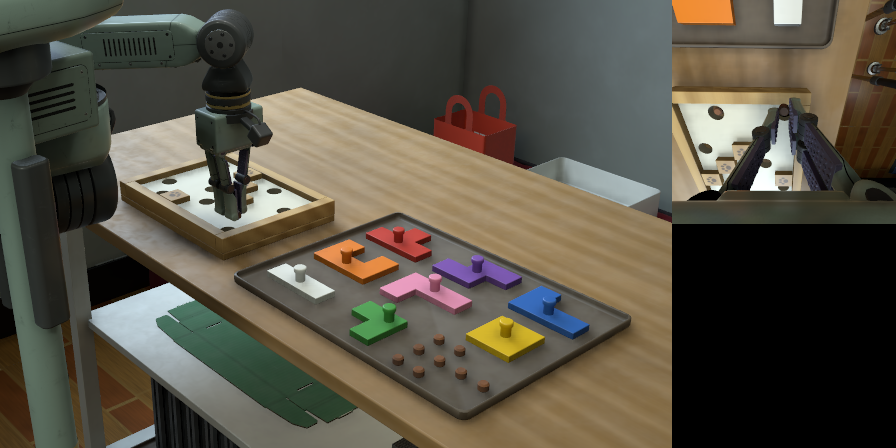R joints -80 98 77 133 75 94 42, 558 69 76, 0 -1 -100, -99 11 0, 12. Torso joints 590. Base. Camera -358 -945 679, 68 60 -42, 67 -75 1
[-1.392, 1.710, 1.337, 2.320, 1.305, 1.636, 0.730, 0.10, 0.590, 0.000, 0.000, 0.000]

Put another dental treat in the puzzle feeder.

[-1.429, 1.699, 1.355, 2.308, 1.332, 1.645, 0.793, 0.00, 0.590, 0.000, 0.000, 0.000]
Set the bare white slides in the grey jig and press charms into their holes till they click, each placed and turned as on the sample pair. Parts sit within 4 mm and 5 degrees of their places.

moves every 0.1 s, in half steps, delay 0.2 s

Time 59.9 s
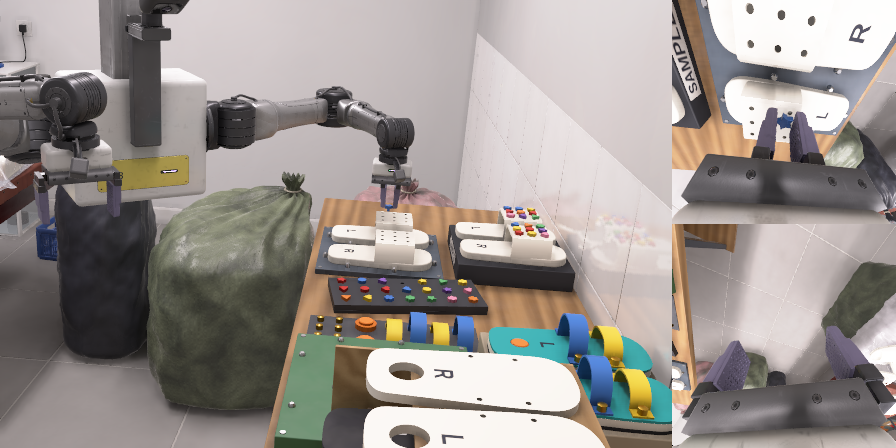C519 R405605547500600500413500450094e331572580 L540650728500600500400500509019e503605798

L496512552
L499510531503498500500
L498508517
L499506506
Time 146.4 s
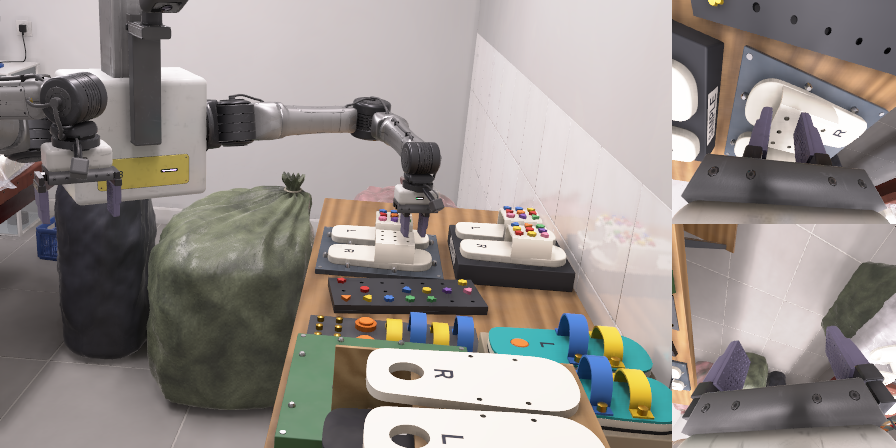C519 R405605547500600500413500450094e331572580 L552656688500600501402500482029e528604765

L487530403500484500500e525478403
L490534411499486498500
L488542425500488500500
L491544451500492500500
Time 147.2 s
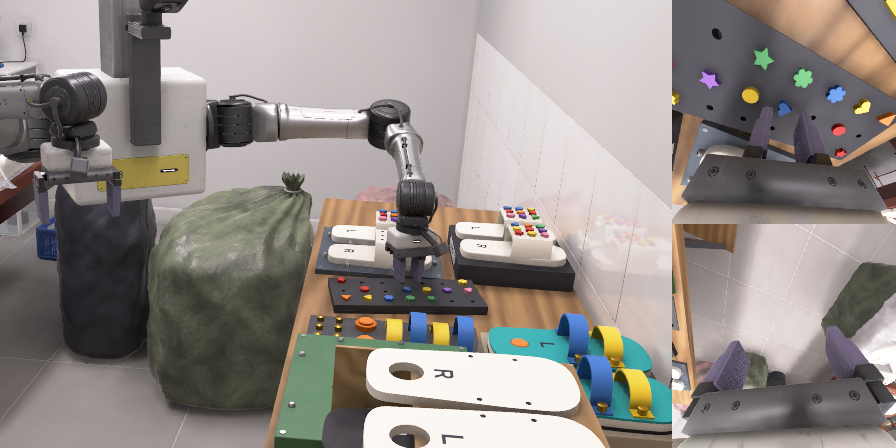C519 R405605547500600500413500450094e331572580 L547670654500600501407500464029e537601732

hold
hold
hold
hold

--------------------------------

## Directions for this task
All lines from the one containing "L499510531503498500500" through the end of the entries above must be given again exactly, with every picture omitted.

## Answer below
L499510531503498500500
L498508517
L499506506
Time 146.4 s
C519 R405605547500600500413500450094e331572580 L552656688500600501402500482029e528604765

L487530403500484500500e525478403
L490534411499486498500
L488542425500488500500
L491544451500492500500
Time 147.2 s
C519 R405605547500600500413500450094e331572580 L547670654500600501407500464029e537601732

hold
hold
hold
hold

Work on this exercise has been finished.